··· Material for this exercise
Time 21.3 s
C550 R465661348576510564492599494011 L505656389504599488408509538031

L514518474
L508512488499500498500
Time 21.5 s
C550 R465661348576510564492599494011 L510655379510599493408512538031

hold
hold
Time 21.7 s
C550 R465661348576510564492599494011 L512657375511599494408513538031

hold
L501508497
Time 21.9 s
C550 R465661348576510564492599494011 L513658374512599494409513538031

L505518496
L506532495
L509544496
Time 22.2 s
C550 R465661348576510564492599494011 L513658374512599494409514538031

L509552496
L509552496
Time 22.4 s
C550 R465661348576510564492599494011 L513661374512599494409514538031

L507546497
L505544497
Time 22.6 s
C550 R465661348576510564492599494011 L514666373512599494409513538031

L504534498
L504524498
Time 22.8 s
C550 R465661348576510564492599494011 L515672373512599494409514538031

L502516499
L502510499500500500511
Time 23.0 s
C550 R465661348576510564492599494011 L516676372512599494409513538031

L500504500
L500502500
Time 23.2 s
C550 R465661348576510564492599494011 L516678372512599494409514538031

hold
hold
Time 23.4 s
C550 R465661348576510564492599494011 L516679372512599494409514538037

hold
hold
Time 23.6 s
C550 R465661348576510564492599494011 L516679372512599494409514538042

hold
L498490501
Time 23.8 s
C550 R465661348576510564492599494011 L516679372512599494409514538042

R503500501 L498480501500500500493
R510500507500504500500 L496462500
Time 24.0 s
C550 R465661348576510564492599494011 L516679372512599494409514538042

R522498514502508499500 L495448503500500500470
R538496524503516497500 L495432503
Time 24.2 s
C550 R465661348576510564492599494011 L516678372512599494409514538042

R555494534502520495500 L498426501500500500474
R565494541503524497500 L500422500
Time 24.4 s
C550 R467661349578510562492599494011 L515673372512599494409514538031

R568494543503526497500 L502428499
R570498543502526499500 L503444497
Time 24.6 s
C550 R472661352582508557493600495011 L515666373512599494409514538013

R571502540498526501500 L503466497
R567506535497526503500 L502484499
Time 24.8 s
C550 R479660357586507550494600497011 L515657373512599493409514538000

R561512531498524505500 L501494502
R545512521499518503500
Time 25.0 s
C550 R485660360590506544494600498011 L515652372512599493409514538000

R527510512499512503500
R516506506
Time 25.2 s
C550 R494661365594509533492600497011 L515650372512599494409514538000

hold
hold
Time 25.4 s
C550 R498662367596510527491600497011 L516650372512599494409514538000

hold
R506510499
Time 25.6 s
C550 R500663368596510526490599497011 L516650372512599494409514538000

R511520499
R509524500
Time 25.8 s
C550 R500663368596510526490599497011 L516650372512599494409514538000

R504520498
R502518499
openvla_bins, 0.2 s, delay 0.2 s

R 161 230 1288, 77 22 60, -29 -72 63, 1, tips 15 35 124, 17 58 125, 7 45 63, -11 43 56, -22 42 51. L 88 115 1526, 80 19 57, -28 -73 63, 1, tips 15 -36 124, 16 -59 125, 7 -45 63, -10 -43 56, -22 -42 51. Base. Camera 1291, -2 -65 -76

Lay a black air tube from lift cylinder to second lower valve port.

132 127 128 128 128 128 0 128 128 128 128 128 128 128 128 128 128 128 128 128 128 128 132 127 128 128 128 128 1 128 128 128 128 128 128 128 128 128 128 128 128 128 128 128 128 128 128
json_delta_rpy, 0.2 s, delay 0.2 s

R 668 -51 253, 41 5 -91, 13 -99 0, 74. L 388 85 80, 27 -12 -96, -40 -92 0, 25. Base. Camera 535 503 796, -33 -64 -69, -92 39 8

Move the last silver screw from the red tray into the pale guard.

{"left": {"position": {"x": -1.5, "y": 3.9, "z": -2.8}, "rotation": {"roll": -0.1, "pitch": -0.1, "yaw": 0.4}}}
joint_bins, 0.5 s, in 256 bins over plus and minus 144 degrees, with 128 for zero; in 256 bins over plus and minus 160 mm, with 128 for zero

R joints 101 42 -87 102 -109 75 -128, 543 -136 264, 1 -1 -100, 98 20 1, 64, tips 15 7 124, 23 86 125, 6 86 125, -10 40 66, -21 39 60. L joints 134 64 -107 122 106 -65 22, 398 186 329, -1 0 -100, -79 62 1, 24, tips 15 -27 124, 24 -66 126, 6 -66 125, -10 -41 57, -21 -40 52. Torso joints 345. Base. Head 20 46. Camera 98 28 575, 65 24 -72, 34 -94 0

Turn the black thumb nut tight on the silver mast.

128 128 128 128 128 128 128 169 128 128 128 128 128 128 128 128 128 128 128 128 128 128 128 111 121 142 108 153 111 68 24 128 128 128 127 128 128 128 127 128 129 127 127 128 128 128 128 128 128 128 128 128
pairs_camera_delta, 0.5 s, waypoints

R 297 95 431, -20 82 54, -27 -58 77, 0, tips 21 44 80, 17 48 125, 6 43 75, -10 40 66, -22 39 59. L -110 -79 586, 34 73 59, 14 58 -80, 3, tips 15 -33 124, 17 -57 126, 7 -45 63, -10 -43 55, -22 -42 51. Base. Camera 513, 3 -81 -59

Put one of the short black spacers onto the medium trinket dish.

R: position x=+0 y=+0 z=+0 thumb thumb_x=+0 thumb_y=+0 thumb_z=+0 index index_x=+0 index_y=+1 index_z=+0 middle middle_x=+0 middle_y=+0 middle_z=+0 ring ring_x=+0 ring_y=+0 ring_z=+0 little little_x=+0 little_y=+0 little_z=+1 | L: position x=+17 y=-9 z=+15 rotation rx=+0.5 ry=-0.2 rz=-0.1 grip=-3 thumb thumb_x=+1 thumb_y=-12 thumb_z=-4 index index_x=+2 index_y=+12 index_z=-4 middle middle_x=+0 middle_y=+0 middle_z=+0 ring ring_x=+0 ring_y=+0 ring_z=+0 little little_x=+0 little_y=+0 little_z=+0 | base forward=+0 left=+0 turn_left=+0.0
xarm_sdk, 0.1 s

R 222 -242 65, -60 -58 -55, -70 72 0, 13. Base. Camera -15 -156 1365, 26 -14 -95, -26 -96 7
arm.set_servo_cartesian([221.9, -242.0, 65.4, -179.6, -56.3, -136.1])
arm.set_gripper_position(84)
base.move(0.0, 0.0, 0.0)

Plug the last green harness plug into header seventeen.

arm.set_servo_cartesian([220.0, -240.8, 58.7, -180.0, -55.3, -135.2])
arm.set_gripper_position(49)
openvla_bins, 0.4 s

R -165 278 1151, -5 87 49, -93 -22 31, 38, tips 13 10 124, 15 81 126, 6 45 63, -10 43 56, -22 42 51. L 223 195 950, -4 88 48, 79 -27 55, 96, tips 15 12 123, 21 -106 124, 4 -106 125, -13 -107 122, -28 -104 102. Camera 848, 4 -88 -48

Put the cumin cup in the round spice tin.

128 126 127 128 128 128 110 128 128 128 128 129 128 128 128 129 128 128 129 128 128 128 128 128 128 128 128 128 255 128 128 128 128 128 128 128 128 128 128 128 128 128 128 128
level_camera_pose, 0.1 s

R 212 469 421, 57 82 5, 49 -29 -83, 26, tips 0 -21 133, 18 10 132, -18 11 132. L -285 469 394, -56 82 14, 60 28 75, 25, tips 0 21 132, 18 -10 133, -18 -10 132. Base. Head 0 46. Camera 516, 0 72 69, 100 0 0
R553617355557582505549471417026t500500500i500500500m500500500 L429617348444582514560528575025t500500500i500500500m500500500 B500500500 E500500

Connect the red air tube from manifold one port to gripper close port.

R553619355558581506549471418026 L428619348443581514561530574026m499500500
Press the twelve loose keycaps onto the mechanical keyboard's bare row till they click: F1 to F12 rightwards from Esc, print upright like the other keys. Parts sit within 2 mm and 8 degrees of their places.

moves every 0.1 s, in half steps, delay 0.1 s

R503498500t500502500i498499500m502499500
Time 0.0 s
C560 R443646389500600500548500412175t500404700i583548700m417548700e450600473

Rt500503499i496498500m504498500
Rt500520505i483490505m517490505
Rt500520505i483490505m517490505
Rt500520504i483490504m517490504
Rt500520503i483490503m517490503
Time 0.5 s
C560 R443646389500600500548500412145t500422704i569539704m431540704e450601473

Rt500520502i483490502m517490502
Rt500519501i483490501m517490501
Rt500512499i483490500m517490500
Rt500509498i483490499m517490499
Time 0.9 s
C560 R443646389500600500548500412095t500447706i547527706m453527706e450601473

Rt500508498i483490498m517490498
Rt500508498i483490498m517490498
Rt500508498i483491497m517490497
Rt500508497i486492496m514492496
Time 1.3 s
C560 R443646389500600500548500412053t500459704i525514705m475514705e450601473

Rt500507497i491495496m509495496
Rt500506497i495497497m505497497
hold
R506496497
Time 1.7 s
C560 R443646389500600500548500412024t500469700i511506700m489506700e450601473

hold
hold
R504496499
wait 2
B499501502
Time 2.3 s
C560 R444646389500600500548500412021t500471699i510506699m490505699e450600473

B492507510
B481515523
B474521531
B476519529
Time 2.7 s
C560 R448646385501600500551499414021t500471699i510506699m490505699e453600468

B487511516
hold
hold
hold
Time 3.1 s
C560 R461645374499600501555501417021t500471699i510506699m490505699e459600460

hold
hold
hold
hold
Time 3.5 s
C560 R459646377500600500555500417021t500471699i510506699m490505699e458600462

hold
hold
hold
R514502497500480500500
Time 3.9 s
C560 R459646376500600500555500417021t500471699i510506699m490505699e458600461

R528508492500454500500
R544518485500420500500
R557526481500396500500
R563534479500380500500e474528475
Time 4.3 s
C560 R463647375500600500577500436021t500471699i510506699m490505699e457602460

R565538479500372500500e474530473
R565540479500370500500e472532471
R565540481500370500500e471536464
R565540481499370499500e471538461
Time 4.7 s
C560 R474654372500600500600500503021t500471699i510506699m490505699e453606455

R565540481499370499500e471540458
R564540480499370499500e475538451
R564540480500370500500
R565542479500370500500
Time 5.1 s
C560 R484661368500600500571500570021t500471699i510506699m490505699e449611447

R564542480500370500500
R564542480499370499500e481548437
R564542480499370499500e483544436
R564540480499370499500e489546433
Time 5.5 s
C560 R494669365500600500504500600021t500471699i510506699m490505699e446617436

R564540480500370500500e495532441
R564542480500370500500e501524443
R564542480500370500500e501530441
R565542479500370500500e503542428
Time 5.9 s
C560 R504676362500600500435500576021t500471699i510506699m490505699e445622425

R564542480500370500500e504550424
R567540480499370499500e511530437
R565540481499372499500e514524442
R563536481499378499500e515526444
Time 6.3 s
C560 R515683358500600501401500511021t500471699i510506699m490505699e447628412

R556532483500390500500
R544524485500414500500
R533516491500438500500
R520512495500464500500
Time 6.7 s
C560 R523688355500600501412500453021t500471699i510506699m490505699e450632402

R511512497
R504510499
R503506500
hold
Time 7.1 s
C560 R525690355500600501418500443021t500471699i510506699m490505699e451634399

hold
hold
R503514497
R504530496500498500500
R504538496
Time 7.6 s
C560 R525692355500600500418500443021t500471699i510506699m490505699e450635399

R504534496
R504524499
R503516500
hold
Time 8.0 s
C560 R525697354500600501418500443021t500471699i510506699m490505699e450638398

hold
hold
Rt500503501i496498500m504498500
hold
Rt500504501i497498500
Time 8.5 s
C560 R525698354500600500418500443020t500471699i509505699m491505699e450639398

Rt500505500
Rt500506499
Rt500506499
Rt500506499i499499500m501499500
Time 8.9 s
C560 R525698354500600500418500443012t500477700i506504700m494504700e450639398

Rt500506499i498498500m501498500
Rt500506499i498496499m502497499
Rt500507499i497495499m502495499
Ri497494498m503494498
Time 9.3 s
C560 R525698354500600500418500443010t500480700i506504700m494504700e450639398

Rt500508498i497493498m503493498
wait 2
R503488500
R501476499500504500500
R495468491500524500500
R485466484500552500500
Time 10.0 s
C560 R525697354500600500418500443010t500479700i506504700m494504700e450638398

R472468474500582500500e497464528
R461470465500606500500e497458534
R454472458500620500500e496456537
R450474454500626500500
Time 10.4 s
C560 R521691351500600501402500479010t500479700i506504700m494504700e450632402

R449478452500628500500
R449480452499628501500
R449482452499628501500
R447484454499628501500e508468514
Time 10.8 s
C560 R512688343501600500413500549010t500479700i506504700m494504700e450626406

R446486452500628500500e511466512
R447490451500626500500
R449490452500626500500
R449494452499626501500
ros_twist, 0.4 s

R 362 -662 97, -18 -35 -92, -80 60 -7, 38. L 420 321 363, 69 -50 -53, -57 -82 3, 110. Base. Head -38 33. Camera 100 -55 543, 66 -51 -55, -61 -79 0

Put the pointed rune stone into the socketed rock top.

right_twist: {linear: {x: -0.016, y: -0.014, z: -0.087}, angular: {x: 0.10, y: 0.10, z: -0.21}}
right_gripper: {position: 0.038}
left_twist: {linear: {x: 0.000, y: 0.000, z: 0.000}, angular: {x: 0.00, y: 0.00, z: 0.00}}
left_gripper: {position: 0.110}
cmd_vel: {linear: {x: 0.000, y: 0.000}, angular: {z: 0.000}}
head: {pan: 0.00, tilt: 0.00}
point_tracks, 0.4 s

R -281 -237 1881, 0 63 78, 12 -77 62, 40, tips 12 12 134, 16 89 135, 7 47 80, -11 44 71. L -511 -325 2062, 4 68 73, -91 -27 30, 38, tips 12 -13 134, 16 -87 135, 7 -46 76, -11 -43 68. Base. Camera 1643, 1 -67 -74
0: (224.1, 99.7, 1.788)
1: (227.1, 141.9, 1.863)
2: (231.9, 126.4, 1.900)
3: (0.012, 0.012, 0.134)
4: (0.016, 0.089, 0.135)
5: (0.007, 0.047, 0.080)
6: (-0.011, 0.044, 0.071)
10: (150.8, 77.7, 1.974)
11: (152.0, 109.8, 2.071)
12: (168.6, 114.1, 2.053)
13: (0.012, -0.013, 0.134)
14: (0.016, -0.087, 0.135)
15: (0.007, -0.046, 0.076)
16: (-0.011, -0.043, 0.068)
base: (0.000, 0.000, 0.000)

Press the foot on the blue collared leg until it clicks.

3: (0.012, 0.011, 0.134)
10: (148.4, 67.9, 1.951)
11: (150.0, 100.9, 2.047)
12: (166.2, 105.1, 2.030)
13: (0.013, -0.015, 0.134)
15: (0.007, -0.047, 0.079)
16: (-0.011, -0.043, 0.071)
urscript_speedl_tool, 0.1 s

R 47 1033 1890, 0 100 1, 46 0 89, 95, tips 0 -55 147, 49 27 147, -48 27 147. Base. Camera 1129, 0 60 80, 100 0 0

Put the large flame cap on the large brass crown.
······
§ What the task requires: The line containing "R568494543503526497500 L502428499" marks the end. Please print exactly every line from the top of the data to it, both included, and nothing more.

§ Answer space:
Time 21.3 s
C550 R465661348576510564492599494011 L505656389504599488408509538031

L514518474
L508512488499500498500
Time 21.5 s
C550 R465661348576510564492599494011 L510655379510599493408512538031

hold
hold
Time 21.7 s
C550 R465661348576510564492599494011 L512657375511599494408513538031

hold
L501508497
Time 21.9 s
C550 R465661348576510564492599494011 L513658374512599494409513538031

L505518496
L506532495
L509544496
Time 22.2 s
C550 R465661348576510564492599494011 L513658374512599494409514538031

L509552496
L509552496
Time 22.4 s
C550 R465661348576510564492599494011 L513661374512599494409514538031

L507546497
L505544497
Time 22.6 s
C550 R465661348576510564492599494011 L514666373512599494409513538031

L504534498
L504524498
Time 22.8 s
C550 R465661348576510564492599494011 L515672373512599494409514538031

L502516499
L502510499500500500511
Time 23.0 s
C550 R465661348576510564492599494011 L516676372512599494409513538031

L500504500
L500502500
Time 23.2 s
C550 R465661348576510564492599494011 L516678372512599494409514538031

hold
hold
Time 23.4 s
C550 R465661348576510564492599494011 L516679372512599494409514538037

hold
hold
Time 23.6 s
C550 R465661348576510564492599494011 L516679372512599494409514538042

hold
L498490501
Time 23.8 s
C550 R465661348576510564492599494011 L516679372512599494409514538042

R503500501 L498480501500500500493
R510500507500504500500 L496462500
Time 24.0 s
C550 R465661348576510564492599494011 L516679372512599494409514538042

R522498514502508499500 L495448503500500500470
R538496524503516497500 L495432503
Time 24.2 s
C550 R465661348576510564492599494011 L516678372512599494409514538042

R555494534502520495500 L498426501500500500474
R565494541503524497500 L500422500
Time 24.4 s
C550 R467661349578510562492599494011 L515673372512599494409514538031

R568494543503526497500 L502428499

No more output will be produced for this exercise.